Nous
nous sommes déjà rencontrés en juin 1997 à
l'occasion de la Journée nationale du Qi Gong où nous
vous avons remarqué, vous et votre fille Wendi.
- Au cours de vos démonstrations, chacun a pour ainsi dire pu "
palper " l'Énergie et en ressentir la puissance.
A ce propos quelle est votre conception du Qi ?

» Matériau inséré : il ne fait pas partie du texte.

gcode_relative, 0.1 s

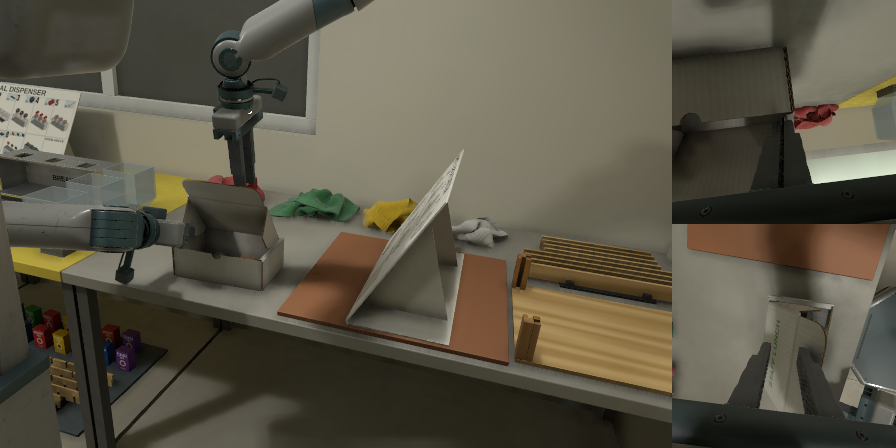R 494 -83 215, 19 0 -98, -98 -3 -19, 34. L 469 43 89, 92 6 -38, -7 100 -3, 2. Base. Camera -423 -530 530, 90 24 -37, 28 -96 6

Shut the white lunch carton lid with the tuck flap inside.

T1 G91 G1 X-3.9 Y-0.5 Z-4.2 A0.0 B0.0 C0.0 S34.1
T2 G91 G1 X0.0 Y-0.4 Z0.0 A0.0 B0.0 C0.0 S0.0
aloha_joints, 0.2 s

-Il existe une multitude de Qi. On peut toutefois
distinguer le Qi inné du Qi acquis, le Qi interne et le Qi
externe. Nous allons nous intéresser plus spécialement au
Qi interne utilisé dans les arts martiaux, si vous le voulez
bien.
Le Qi interne est un Qi qui existe chez chacun d'entre nous à la
naissance.
Il s'appelle Nei Qi et provient de deux sources :
-le Qi inné, transmis par le père et la mère. Il
est produit par les reins et s'appelle Shen Qi.

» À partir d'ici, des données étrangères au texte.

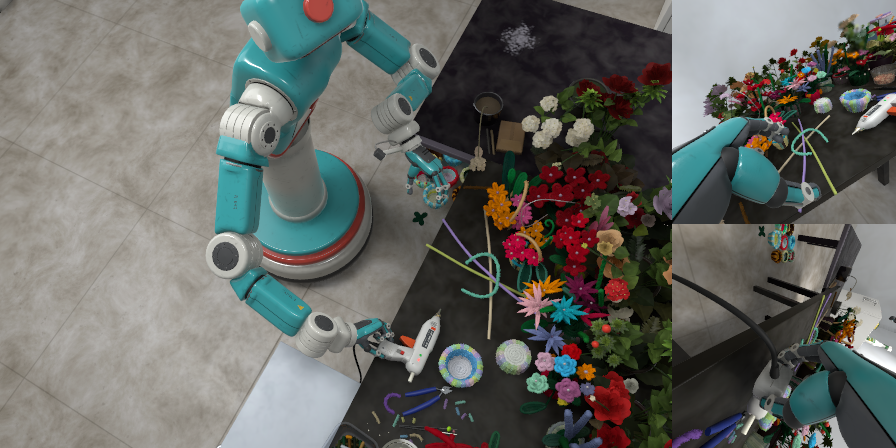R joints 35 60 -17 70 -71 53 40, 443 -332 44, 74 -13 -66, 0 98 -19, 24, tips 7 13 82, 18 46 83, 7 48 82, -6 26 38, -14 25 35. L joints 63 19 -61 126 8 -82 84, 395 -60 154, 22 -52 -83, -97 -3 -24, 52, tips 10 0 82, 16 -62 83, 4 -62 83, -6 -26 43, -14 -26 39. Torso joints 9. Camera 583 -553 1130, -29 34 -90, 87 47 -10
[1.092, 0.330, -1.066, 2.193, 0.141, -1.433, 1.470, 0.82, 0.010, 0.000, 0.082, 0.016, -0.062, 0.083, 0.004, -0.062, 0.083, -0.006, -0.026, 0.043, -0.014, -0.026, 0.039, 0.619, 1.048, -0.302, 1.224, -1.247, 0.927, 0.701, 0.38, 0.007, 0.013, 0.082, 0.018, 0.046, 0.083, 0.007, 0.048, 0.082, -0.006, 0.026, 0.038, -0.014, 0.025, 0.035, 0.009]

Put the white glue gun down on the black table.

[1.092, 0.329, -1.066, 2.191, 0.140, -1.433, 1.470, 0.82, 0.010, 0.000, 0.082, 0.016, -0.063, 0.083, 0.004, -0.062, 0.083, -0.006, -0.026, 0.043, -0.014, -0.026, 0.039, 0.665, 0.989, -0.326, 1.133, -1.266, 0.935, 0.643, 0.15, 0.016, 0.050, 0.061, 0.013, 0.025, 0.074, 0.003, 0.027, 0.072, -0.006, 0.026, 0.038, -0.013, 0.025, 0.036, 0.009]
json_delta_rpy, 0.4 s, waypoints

-le Qi acquis, issu de l'air et des aliments. Il vient de la rate et
s'appelle Pi Qi.
Petit à petit au cours de la vie on dépense le Qi
inné. Pour le récupérer en abondance, il est
nécessaire de développer le Qi acquis.
-Comment
travailler le Qi acquis ?
-On
peut distinguer quatre degrés qui commencent par une action
plutôt centrée sur le corps-matière pour aboutir au
corps subtil en accord parfait avec l'Univers. A ce niveau tout devient
Naturel.
Tout
pratiquant d'arts martiaux doit s'attacher dans un premier temps
à acquérir le 1er niveau, qui lui-même se subdivise
en six étapes :
-La
1ère consiste à pratiquer les exercices de base : travail
des positions, des postures, de la détente physique et mentale :
être calme, ne pas se laisser envahir par des idées
parasites.
-La suivante se définit comme une opération chimique.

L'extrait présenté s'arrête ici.